MPTP Model

1-Methyl-4-phenyl-1,2,3,6-tetrahydropyridine (MPTP) is a by-product of the chemical synthesis of a meperidine analog with potent heroin-like effects. MPTP can induce a parkinsonian syndrome in humans almost indistinguishable from Parkinson’s disease (PD). Its recognition as a neurotoxin occurred in early 1982, when several young drug addicts mysteriously developed a syndrome similar to PD after the intravenous use of street preparations of meperidine analogs contaminated with MPTP. Since the discovery that MPTP causes parkinsonism in humans and non-human primates as well as in various other mammalian species, it has been used extensively as a model of PD. In humans and non-human primates, MPTP produces an irreversible and severe parkinsonian syndrome that replicates almost all of the features of PD including tremor, rigidity, slowness of movement, postural instability, and even freezing. The responses, as well as the complications to traditional anti-parkinsonian therapies, are virtually identical to those seen in PD. From neuropathological data, we know that MPTP administration causes – as seen in PD, the disruption of mitochondrial oxidative phosphorylation, oxidative stress, degeneration of dopaminergic neurons in the substantia nigra pars compacta (SNpc) and loss of striatal dopamine levels. Additionally, an increased expression of inflammatory markers is observed. On the other hand, two typical neuropathological features of PD have, until now, been lacking in the MPTP model. Firstly, according to most published reports, pigmented nuclei such as locus coeruleus have been spared, except in the SNpc, Secondly, the eosinophilic intraneuronal inclusions called Lewy bodies, characteristic of PD, have not thus far been convincingly observed in MPTP-induced Parkinsonism.

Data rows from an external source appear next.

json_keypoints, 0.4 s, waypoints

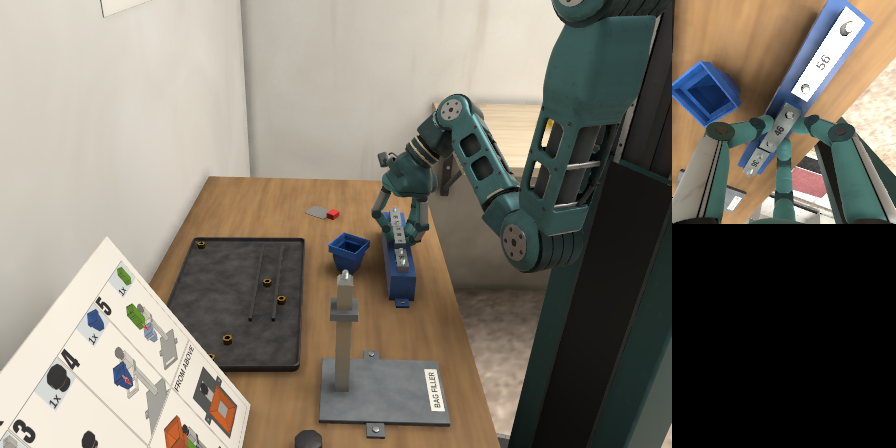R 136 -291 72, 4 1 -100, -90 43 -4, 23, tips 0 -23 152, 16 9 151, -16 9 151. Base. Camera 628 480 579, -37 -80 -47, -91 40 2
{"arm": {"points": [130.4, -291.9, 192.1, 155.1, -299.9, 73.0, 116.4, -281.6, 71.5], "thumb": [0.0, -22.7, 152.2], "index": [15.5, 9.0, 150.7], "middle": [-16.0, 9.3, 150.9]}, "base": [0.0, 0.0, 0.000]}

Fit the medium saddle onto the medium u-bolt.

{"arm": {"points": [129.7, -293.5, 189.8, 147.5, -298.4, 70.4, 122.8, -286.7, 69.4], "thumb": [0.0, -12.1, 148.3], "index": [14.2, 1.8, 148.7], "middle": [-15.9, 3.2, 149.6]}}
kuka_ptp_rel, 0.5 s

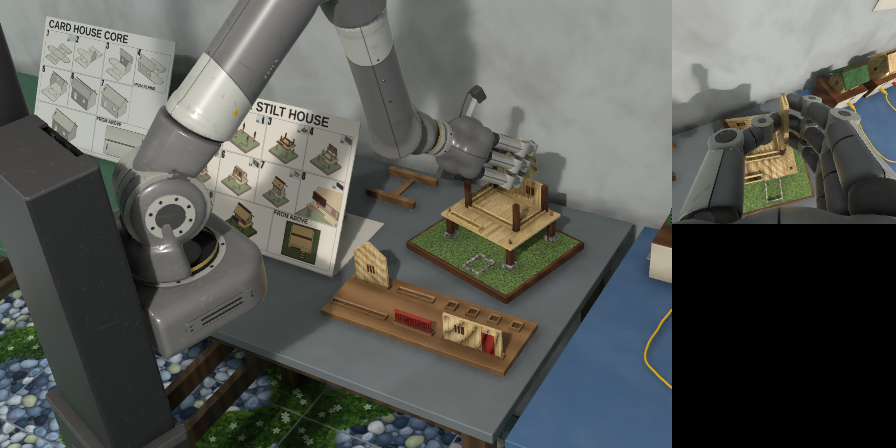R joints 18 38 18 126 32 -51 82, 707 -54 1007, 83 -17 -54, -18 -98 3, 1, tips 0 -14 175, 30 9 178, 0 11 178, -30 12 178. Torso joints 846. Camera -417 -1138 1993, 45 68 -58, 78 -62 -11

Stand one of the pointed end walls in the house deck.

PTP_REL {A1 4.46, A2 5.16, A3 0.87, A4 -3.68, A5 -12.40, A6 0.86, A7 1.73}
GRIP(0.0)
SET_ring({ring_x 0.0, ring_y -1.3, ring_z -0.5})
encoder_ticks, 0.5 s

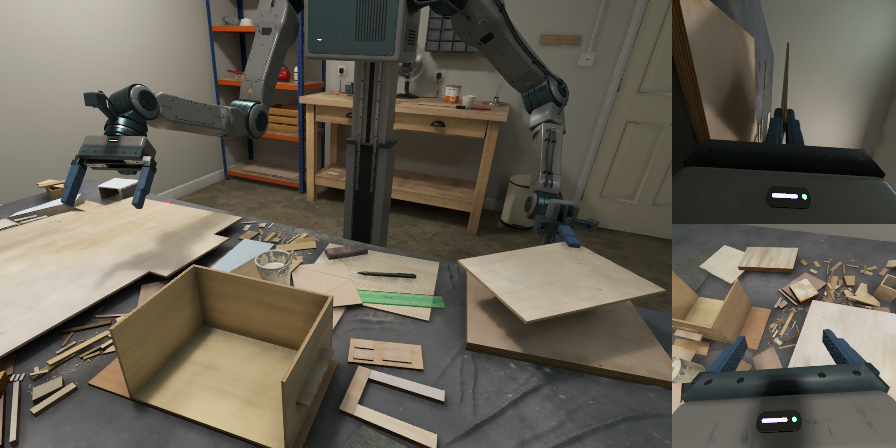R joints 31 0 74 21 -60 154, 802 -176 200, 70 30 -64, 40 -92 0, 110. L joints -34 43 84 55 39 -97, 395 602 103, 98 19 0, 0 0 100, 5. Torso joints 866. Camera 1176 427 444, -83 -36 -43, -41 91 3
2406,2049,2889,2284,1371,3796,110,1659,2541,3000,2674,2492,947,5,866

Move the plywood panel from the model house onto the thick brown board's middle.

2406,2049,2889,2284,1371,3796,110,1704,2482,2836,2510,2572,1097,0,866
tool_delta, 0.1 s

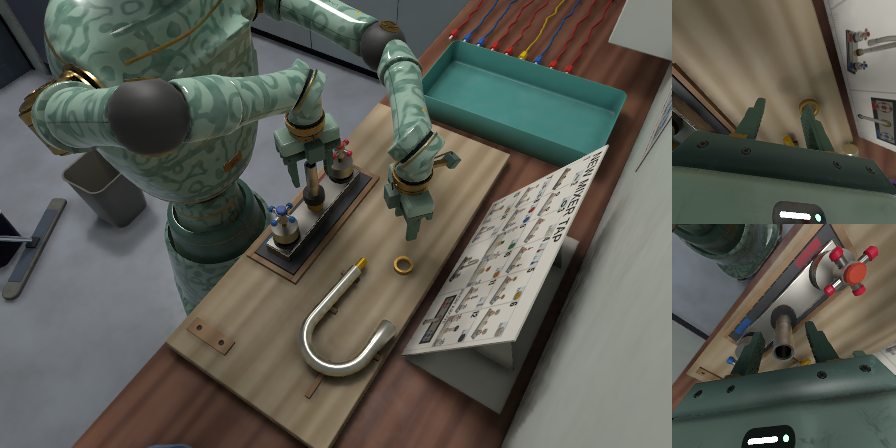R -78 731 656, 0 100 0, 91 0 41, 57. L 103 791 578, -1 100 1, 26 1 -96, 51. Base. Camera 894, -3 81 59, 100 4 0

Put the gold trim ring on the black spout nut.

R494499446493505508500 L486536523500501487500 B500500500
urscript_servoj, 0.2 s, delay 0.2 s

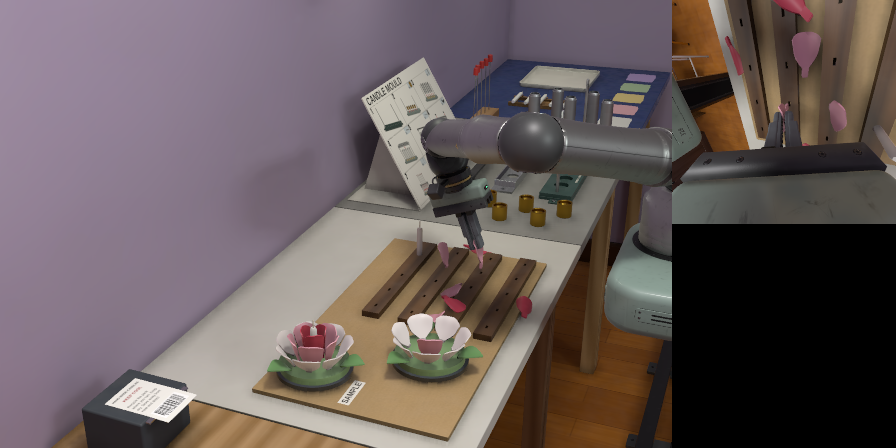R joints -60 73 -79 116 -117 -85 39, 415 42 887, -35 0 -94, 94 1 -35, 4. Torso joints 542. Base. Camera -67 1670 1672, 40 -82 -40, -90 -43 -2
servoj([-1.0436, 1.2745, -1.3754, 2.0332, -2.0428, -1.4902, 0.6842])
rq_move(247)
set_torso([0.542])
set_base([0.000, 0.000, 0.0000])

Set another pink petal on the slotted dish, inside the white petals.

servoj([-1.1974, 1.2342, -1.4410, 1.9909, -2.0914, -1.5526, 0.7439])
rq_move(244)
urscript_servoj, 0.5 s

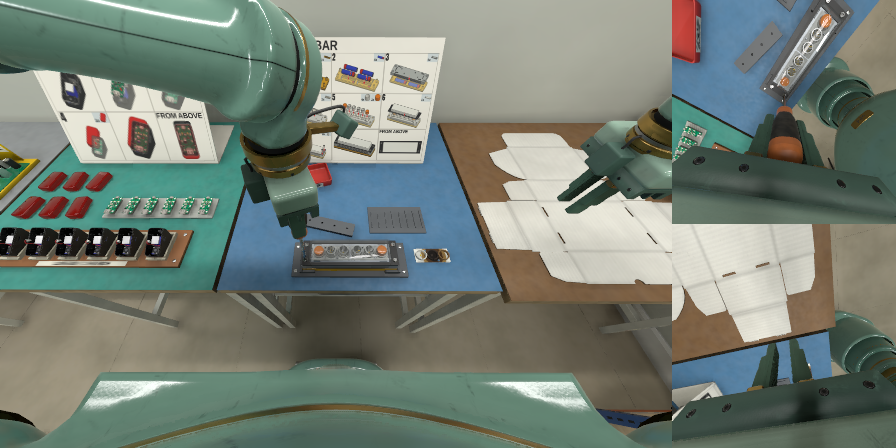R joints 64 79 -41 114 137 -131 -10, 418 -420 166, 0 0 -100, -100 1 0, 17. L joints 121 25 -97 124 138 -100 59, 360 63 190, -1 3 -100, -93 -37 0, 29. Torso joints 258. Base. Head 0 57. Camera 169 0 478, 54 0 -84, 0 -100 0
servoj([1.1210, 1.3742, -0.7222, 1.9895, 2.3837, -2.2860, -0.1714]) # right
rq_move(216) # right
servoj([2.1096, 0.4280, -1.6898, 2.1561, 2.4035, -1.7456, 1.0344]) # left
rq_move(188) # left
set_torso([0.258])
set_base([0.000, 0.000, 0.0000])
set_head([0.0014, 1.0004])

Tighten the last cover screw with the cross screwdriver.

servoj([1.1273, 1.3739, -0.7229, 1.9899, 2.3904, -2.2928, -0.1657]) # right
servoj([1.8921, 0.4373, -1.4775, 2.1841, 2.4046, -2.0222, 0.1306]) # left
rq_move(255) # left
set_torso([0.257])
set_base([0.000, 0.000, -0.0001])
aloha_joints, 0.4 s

Genetically Modified Animals

Animal models mimicking human diseases are necessary tools to translate knowledge from basic science to applications for patients. Since cause and development of a disease involve multiple factors (i.e. internal-genetic, external-toxic), several different models and, if appropriate, different species (i.e. mouse, primate) need to be examined. For this reason we work on or with the following mouse models:

Parkinsonian phenotype:

  • Toxin-induced
  • 1-methyl-4-phenyl-1,2,3,6-tetrahydropyridine (MPTP)
  • established
  • Gene-based
  • transgenic ([A30P]α-synuclein)
  • established, in cooperation with P.J. Kahle and C. Haass (Munich)
  • knockout (HtrA2/Omi)
  • established, in cooperation with L.M. Martins and J. Downward J (UK)
  • Point mutations
  • work in progress, in cooperation with N. Brose (MPI Exp. Med., Göttingen)
  • Unknown phenotype (genes involved in neuronal apoptosis)
  • Conditional (time- and/or tissue-specific) gene inactivation
  • Cre/LoxP-recombinase system
  • work in progress, in cooperation with S. Göbbels and K.-A. Nave (MPI Exp. Med., Göttingen)

Animal Behavior

The MPTP mouse model and transgenic mouse models of Parkinson’s disease result in behavioral deficits which will be assessed by two different methods, namely rotarod performance and locomotor activity, either in home cage or a novel environment.

Drosophila

Drosophila melanogaster as animal model for neurodegenerative processes.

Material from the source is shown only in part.